Across higher education, artificial intelligence is now embedded in everyday academic work, from early research to final drafts. For many students, it has become a default starting point.
The urgent question is not whether students use AI, but how they use it—specifically, whether these tools are reinforcing learning or bypassing the cognitive work that leads to it.
As AI accelerates core academic tasks, educators are confronting a central challenge: how to preserve depth, judgment and intellectual engagement in an environment optimized for speed.
To address this challenge, educators are turning to practical frameworks that help students think more intentionally about their use of AI.
Now in its third edition and used by faculty and staff at more than 4,000 colleges, universities and schools across 170 countries, Elon University’s Student Guide to Artificial Intelligence has become a widely adopted, free global resource for AI literacy. The newly released 2026 installment arrives as institutions seek practical ways to help students engage AI thoughtfully.
Titled “Human Wisdom for the Age of AI: A Field Guide to Cultivating Essential Skills,” the publication focuses on the habits of mind students need to navigate AI effectively.
Published in partnership with the American Association of Colleges and Universities and The Princeton Review, the new edition offers a distinctly human-centered approach. There are engaging and fun exercises, all framed by wise quotes from great thinkers throughout history.
The guide is free to download as a PDF and includes teacher’s guide learning modules, with group exercises, worksheets and discussion prompts. There is also an engaging online self-assessment tool that helps students reflect on how they use AI with scores that describe their reliance on these tools.
“We are excited to share this hands-on field guide with teachers and learners around the world,” said Elon University President Connie Book. “We must not lose sight of the enduring principles that have always driven human progress. This publication bridges the gap between rapidly expanding algorithmic power and the timeless wisdom of the liberal arts. It empowers students to harness AI technologies where appropriate without sacrificing the empathy, judgment and creative autonomy that only a human mind can provide.”
Balancing efficiency with depth
AI systems can summarize readings, generate ideas and accelerate tasks that once took hours. Used well, these tools can expand access and spark new forms of creativity. But there is also the temptation to outsource thinking altogether.
That reality elevates the importance of foundational human skills: critical thinking, ethical reasoning, creativity and communication. These are the capabilities that allow individuals to question outputs, recognize bias and decide when a machine’s answer is not enough.
“As artificial intelligence reshapes how we learn, work and create, the essential skills students need are not disappearing—they are evolving,” said AAC&U President Lynn Pasquerella. “Capacities such as critical inquiry, ethical reasoning, creativity and communication are more important than ever because they enable students to engage AI thoughtfully, question its outputs and apply knowledge with judgment and purpose. This guide underscores a central truth: in an age of increasingly powerful machines, the learning outcomes of a liberal education are the foundation for meaningful and responsible innovation.”

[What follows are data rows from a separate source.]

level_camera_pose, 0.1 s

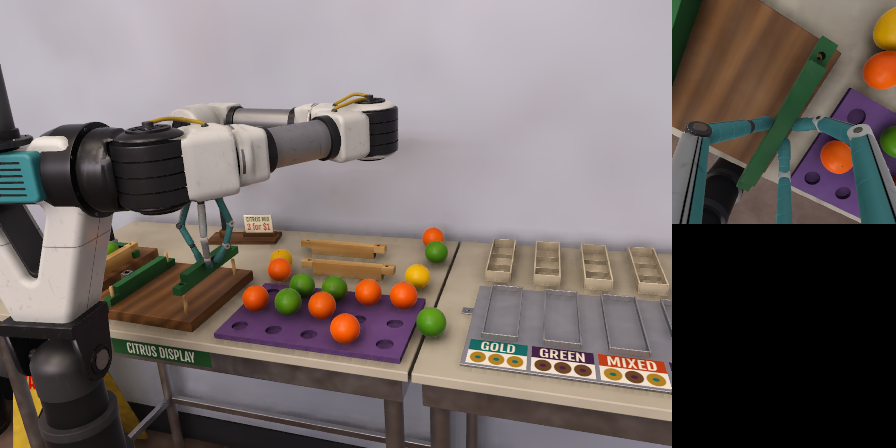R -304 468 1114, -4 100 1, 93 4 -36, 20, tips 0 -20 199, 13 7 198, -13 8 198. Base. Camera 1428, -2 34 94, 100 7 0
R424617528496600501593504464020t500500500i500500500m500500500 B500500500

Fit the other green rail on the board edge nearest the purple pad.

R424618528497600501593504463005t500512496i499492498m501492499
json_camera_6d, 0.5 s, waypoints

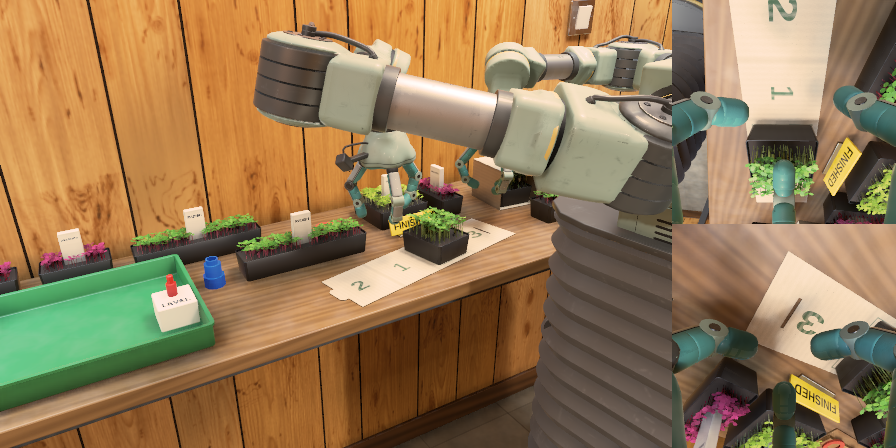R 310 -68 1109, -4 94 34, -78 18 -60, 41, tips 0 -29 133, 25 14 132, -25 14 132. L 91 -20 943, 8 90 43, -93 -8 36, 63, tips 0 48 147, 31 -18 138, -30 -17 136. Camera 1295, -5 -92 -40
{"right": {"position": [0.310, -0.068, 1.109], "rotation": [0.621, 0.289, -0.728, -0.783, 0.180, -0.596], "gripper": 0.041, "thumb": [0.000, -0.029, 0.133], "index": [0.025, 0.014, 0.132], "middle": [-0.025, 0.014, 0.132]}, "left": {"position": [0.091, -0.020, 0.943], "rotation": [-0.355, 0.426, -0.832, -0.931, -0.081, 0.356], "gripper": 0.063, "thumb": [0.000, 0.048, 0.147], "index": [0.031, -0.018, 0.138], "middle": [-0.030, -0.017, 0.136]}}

From awareness to intention
One of the most meaningful shifts underway is behavioral. Students are moving from simply using AI to thinking more deliberately about how and why they use it.

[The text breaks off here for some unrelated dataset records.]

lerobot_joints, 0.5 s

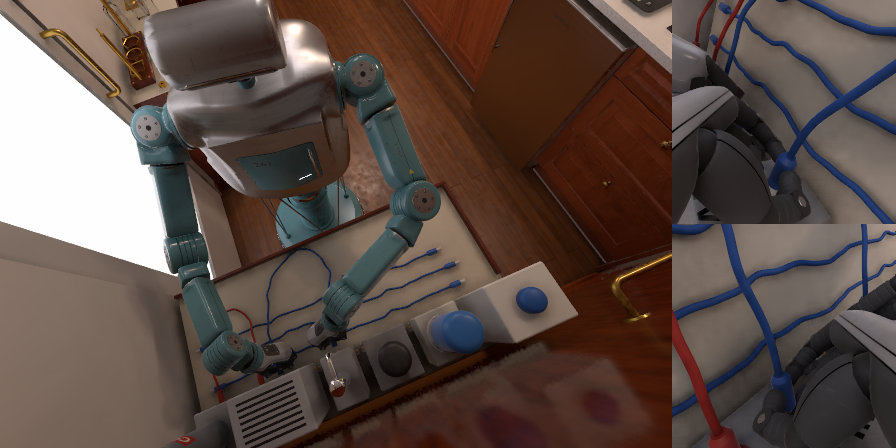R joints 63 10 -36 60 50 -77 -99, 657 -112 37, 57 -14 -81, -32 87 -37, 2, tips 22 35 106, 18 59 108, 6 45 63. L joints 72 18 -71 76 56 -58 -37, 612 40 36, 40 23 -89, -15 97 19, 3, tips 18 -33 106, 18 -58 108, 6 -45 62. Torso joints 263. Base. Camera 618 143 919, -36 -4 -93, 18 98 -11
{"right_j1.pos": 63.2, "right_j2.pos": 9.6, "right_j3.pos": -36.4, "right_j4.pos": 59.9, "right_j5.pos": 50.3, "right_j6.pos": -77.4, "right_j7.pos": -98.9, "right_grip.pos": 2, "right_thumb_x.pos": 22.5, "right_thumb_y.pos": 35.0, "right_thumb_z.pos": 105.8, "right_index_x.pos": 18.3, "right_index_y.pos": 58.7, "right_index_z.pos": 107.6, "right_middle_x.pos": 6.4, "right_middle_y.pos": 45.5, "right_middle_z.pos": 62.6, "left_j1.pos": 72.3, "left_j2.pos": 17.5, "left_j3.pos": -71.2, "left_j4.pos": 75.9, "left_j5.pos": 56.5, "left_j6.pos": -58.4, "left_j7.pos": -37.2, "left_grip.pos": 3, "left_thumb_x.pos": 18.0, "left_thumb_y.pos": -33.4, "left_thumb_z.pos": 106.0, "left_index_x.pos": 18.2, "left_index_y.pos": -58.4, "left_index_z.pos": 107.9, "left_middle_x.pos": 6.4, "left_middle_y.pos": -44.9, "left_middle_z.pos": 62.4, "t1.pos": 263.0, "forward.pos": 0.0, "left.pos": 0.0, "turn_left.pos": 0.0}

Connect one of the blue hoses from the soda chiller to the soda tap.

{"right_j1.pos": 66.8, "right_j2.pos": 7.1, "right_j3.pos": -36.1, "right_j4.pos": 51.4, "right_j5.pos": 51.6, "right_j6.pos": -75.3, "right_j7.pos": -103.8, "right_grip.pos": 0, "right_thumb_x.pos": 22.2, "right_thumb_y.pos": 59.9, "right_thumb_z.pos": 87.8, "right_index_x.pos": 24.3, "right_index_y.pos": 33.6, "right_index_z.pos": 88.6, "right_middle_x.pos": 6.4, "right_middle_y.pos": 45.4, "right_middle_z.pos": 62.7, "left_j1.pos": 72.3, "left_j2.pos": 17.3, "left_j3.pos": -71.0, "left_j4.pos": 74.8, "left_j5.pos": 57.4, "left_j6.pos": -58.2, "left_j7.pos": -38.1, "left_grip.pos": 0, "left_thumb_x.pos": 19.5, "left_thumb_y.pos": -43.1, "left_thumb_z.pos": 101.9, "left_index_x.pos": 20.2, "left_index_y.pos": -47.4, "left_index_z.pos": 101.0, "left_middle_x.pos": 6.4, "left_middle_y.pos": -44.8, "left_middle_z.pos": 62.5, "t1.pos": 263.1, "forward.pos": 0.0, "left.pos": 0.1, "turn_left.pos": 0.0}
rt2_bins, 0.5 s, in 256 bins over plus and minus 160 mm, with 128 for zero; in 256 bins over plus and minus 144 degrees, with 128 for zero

That might mean pausing to ask:
- What am I trying to learn here?
- Is this tool helping me engage more deeply—or avoid that effort?
- Where should my own judgment take the lead?

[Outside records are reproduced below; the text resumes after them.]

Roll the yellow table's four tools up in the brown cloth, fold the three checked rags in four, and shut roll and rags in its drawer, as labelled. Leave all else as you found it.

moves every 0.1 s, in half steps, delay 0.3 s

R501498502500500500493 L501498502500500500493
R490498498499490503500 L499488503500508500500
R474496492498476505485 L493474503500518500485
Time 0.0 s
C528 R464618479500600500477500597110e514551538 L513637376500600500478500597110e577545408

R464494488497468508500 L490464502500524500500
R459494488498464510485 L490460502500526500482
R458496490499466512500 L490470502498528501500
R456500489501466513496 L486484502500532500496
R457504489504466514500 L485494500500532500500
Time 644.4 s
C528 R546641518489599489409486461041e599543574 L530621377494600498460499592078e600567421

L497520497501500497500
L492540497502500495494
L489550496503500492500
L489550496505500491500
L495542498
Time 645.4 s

Educators are increasingly embedding these questions into coursework, helping students build the discernment needed to navigate an evolving digital landscape while preserving the deeper purpose of education.
At the same time, AI presents an opportunity to reaffirm what has always mattered: cultivating thoughtful, curious and creative individuals who can navigate complexity with care and intention.
“Through our research at The Princeton Review, we consistently see that students are both excited by AI and uncertain about how to use it well,” said Editor-in-Chief Rob Franek. “What they’re really looking for is guidance. This field guide meets that moment by translating big ideas—like critical thinking, creativity and ethical decision-making—into practical habits students can use every day.”
As with previous editions, colleges and universities are encouraged to download and distribute the “Human Wisdom for the Age of AI” field guide on their campuses, and faculty may use and adapt the content under the terms of a Creative Commons license.
All the resources of this guide are available at: studentguidetoAI.org.